Roche is also testing crenezumab, a monoclonal antibody that recognizes multiple forms of aggregated amyloid-beta, in several trials comparing the new molecule with placebo. These include:

  • The CREAD Phase 3 study (NCT02670083) assessing the efficacy and safety of intravenous crenezumab  in patients with early to mild Alzheimer’s over 100 weeks of treatment. It expects to conclude in July 2021.
  • The CREAD 2 Phase 3 trial (NCT03114657) testing crenezumab in the same patient population for the same duration. Patients may also enter an open-label extension or a long-term follow-up period at treatment’s end. Enrollment of some 750 participants is now ongoing worldwide, and the study runs through October 2022.
  • A Phase 1b trial (NCT02353598) evaluating the safety and tolerability of at least two dose levels of intravenous crenezumab in people with mild to moderate Alzheimer’s, expected to end by September 2023.
  • A Phase 2 study (NCT01998841), anticipated to end in February 2022, testing the efficacy and safety of crenezumab given either intravenously or under the skin for at least 260 weeks in presymptomatic Alzheimer’s patients with the E280A mutation on the PSEN1 gene, the most common cause of familial early-onset Alzheimer’s.

‘Best target to start with’

The search for an Alzheimer’s treatment has been hampered by numerous setbacks, including ones just this year.

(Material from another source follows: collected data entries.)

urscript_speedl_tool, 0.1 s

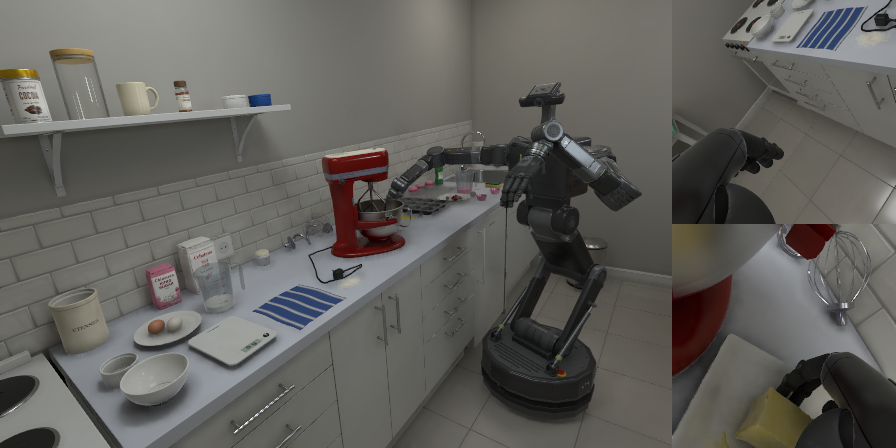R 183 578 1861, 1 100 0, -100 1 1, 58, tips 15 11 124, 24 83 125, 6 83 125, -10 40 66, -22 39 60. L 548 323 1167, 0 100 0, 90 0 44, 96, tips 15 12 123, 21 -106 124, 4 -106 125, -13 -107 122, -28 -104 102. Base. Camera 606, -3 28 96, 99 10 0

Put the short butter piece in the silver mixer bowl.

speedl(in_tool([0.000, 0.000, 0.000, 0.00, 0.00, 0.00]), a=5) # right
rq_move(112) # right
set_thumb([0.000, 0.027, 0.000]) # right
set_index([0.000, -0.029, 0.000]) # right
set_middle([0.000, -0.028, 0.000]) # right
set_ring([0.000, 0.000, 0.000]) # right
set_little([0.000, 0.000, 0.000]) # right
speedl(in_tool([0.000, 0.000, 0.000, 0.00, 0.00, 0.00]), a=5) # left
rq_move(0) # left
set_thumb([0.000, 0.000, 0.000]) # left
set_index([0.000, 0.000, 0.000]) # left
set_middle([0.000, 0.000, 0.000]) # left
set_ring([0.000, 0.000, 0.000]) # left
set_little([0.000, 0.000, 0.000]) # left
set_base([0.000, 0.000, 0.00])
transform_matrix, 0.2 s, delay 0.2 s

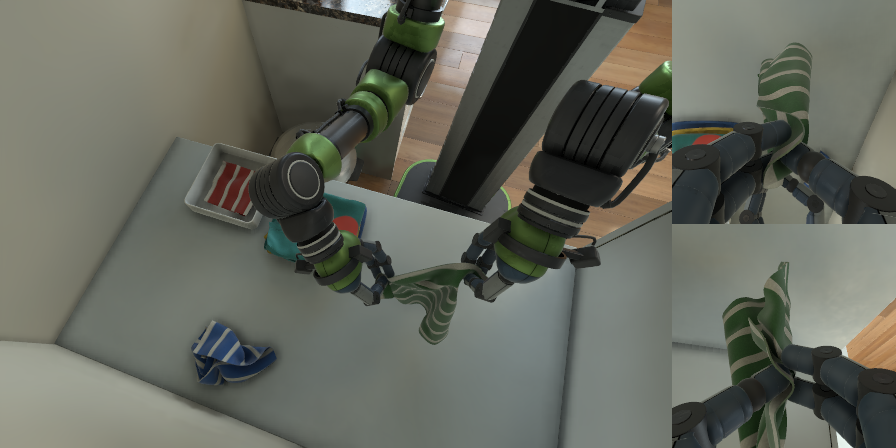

In January, Pfizer announced it was abandoning drug development for Alzheimer’s and Parkinson’s due to years of failure. The company decided to reallocate research money elsewhere.

Then Merck announced it was stopping its Phase 3 trial (NCT01953601) of verubecestat (MK-8931) in patients with early stage disease, likely for lack of effectiveness, in February.

Around the same time, Biogen announced it will recruit 510 more patients for its two Phase 3 studies — EMERGE (NCT02484547) and  ENGAGE (NCT02477800) — on aducanumab (BIIB037), which also targets amyloid plaques in early Alzheimer’s patients, due to higher variability than assumed.

“Trials fail for many reasons,” Doody said. “They fail for reasons very specific to the exact molecule being tested, they fail for reasons that have to do with the conduct of the study, for reasons that have to do with the hypothesis.”

There’s many questions yet unanswered in a disease as complex as this one, she added. They include such basics as  “whether amyloid is a good target for Alzheimer’s disease, or the best target for Alzheimer’s disease, or the only target for Alzheimer’s disease.”

Doody believes key events characterizing Alzheimer’s brain pathology, like amyloid deposition outside cells and neurofibrillary tangles within them, are the “place to start.”

Gantenerumab and crenezumab target amyloid differently. Roche is also testing another antibody against the tau protein, the main component of tangles that ultimately lead to neuronal death.

“We believe that the hypothesis has not been fully explored,” Doody said, “and that these are the best targets to start with.”